There is a deep connection between the non-trivial structure of the QCD vacuum and one of the most mysterious phenomenon in QFT: anomalies. In this part, we discuss this connection.

The thing is that, so far, we only talked about the vacuum of the gauge bosons, without saying a word about fermions. We will now see that the fermionic vacuum isn’t trivial either and that there is a close connection to what we discussed earlier for the pure gauge vacuum.

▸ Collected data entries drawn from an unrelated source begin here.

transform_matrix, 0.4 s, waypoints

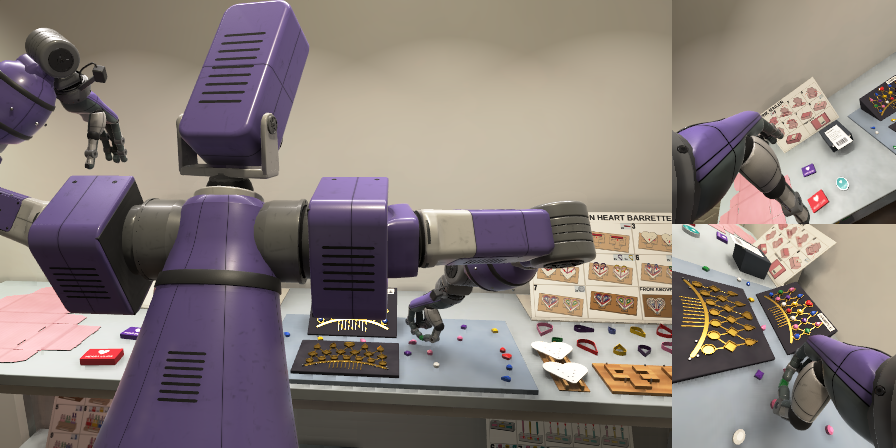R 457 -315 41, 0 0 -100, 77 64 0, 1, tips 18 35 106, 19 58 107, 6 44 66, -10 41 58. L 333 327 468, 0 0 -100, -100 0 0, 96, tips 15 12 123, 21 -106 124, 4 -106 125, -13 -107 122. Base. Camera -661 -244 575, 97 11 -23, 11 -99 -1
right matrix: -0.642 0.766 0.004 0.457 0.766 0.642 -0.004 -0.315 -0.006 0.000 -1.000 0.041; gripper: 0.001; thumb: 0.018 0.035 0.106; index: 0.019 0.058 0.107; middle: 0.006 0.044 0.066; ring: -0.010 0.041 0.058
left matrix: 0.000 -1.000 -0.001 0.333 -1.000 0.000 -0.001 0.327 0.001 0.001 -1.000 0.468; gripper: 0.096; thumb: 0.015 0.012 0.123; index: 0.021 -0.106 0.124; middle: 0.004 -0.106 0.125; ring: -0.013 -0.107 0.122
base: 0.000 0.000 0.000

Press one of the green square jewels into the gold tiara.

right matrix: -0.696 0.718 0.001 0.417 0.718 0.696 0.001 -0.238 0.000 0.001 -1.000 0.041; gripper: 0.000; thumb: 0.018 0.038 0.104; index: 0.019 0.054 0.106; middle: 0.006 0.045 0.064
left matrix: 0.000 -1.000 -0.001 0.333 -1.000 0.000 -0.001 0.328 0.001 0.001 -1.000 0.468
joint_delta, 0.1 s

## The Chiral and Axial Symmetry

If we take a look at the QCD Lagrangian with, for simplicity, just one massless quark:

$$\mathcal{L} = -\frac{1}{4}G_a^{\mu\nu} G_{a\mu\nu} + \bar{\Psi} (i\partial_\mu \gamma^\mu -g A_\mu \gamma^\mu ) \Psi$$

we notice that there is a global symmetry

$$\Psi \to e^{i\varphi} \Psi .$$

The conserved charge that belongs this symmetry via Noether’s theorem is simply the number of $\Psi$ particles. However, there is even more symmetry.

We can rewrite the Lagrangian in terms of left-chiral and right-chiral spinors, with the help of the usual projection operators: $\Psi_{L/R}= \frac{1}{2} (1 \pm\gamma_5) \Psi$. Then, we have

$$\mathcal{L} = -\frac{1}{4}G_a^{\mu\nu} G_{a\mu\nu} + \bar{\Psi}_L (i\partial_\mu \gamma^\mu-e A_\mu \gamma^\mu ) \Psi_L + \bar{\Psi}_R (i\partial_\mu \gamma^\mu -eA_\mu \gamma^\mu) \Psi_R$$

and we can see that we actually have here two global symmetry:

\begin{align}
\Psi_L \to e^{i\alpha} \Psi_L \notag \\
\Psi_R \to e^{i\beta} \Psi_R
\end{align}

The corresponding Noether charges tell us that the number of left-chiral and right-chiral particles are conserved separately!

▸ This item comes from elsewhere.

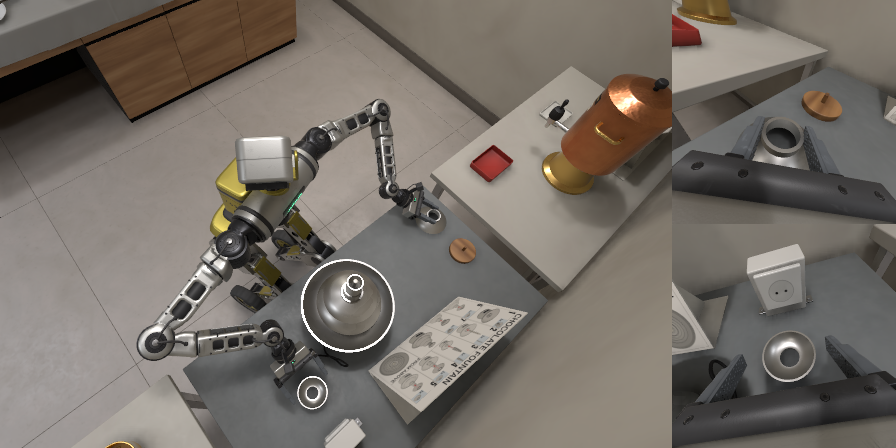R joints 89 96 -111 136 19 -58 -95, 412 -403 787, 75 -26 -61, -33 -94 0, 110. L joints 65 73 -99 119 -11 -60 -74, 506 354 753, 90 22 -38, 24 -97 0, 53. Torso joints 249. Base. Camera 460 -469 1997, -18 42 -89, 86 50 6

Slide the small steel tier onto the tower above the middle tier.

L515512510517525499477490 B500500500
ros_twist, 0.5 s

We can multiply the right-chiral and left-chiral spinors by completely different phases because there is no term here that couples left-chiral to right-chiral spinors. (Take note that a mass term couples left-chiral to right-chiral spinors and we discuss the implications of mass terms later).

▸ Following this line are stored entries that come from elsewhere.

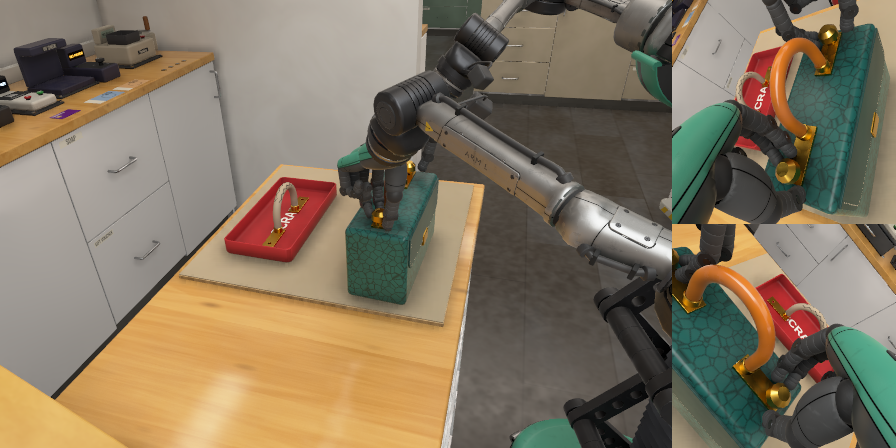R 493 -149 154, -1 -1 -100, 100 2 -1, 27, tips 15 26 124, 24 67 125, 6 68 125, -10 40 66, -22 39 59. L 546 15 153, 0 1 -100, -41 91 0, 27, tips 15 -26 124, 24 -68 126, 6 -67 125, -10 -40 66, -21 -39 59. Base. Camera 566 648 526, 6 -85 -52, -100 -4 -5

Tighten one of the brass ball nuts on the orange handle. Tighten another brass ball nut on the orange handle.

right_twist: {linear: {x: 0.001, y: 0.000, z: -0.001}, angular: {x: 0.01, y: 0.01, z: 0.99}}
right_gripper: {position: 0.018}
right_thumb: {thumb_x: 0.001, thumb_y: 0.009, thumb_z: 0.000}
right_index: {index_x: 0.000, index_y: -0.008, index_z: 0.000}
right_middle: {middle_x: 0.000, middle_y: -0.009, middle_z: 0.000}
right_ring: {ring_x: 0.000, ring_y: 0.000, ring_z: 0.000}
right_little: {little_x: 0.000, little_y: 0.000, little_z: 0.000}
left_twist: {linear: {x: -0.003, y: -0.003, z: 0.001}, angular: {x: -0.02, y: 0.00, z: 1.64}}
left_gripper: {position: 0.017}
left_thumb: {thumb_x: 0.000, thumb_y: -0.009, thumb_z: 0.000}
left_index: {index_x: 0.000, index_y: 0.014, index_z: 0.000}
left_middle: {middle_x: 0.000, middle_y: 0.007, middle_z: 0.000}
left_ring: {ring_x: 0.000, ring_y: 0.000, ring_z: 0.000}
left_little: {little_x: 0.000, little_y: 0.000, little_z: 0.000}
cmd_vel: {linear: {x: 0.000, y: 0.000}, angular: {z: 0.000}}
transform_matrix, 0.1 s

At this point, you may wonder, why we care about symmetries in such an unrealistic situation. Every quark is massive and therefore we don’t actually have these symmetries! However, the masses of the two lightest quarks, the up and down quark are so tiny that they can be neglected without making a too large error. In this sense, symmetries that are present in the absence of the masses of the lightest quarks are good approximate symmetries. Such approximate symmetries are often very useful to learn something. For example, if we neglect the masses of the up quark and the down quark, we have an $SU(2)$ symmetry. This symmetry gets broken, but only a little, by the small actual masses of the up quark and the down quark. This small breaking tells us that we can expect Goldstone bosons that correspond to this breaking. Of course, because the symmetry is only an approximate one, we don’t get real massless Goldstone bosons. Yet, we get quasi-Goldstone bosons, called pions, and the approximate symmetry perspective explains why they are so light compared to all other mesons.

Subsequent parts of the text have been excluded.